Jeunesse

Marie Pavlenko

Un si petit oiseau

illustration

Chronique de Isabelle Réty

Librairie Gwalarn (Lannion)

Après le touchant Je suis ton soleil (Flammarion jeunesse), Marie Pavlenko revient en librairie, en cette rentrée d’hiver, pour offrir aux adolescents un joli et délicat roman sur le handicap, qui vous fera passer sans pathos du rire aux larmes et des larmes au rire, sans transition, mais avec beaucoup de subtilité.

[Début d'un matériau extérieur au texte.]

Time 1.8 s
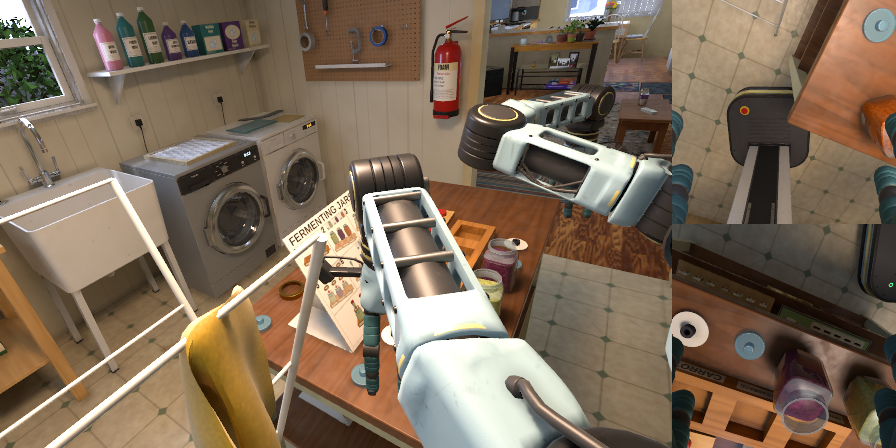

Une soirée du mois de mai parfaite : l’air est doux, le printemps est là dans toute sa douceur. Abigail, Abi pour les intimes, est en voiture avec sa mère. « Accoudée à la portière, elle dessinait des vagues avec sa main, doigts tendus et serrés face au vent, elle était un dauphin, sautait hors de l’eau, replongeait dans des gerbes d’écume blanche. » Et puis le choc, des cris, l’incompréhension en voyant le sang et sa main qui pendouille, comme détachée du reste du bras. Après des mois d’hôpital et de rééducation, Abigail rentre à la maison et doit réapprendre à vivre. Mais comment reprendre une vie normale avec un bras en moins ? Chaque geste du quotidien doit être pensé, réfléchi. Depuis toute petite, Abigail voulait devenir vétérinaire, elle avait travaillé dur pour intégrer une classe préparatoire à la prochaine rentrée. Ce rêve s’est envolé. Abigail a coupé les ponts avec ses amis d’avant. Elle ne veut pas lire la pitié dans leurs regards, ne veut pas exposer son moignon, qu’elle surnomme rognon. Il y a aussi la douleur, les médicaments. Abigail accepte cependant des promenades au parc avec sa mère. Une mère présente, attentive, à l’écoute, qui fait tout pour que sa fille ne sombre pas. C’est là qu’elle va rencontrer Aurèle, un copain de primaire complètement perdu de vue. Lorsqu’il voit la main en silicone, Aurèle arrête de sourire, comme les autres. Abigail ne souhaite pas de nouvelles amitiés et se renferme sur elle-même mais Aurèle, un passionné d’ornithologie, qui lui aussi doit gérer une vie compliquée, va peu à peu s’imposer de manière subtile dans la vie de la jeune fille. Marie Pavlenko aborde le thème du handicap avec sensibilité et délicatesse, et glisse beaucoup d’humour dans son texte. Le spécialiste des blagues pourries dans la famille, c’est le père d’Abi, qui amène de la légèreté, dans une ambiance familiale un peu plombée, même si, quand il regarde sa fille, son cœur se serre et ses larmes ne sont jamais loin. C’est sa façon à lui de l’aider à garder la tête hors de l’eau. Tout tourne autour d’Abigail et sa petite sœur Millie n’en peut plus. Elle voudrait qu’on s’intéresse un peu plus à elle et aimerait vivre normalement sa vie d’adolescente de quinze ans. Et puis, il y a Coline, la tante un peu fantasque qui soutient sa nièce et la pousse à reprendre goût à la vie. Tout dans ce roman sonne juste : les colères, les incompréhensions, les interrogations, les larmes, les rires, les moments de découragement, de doute et puis d’espoir.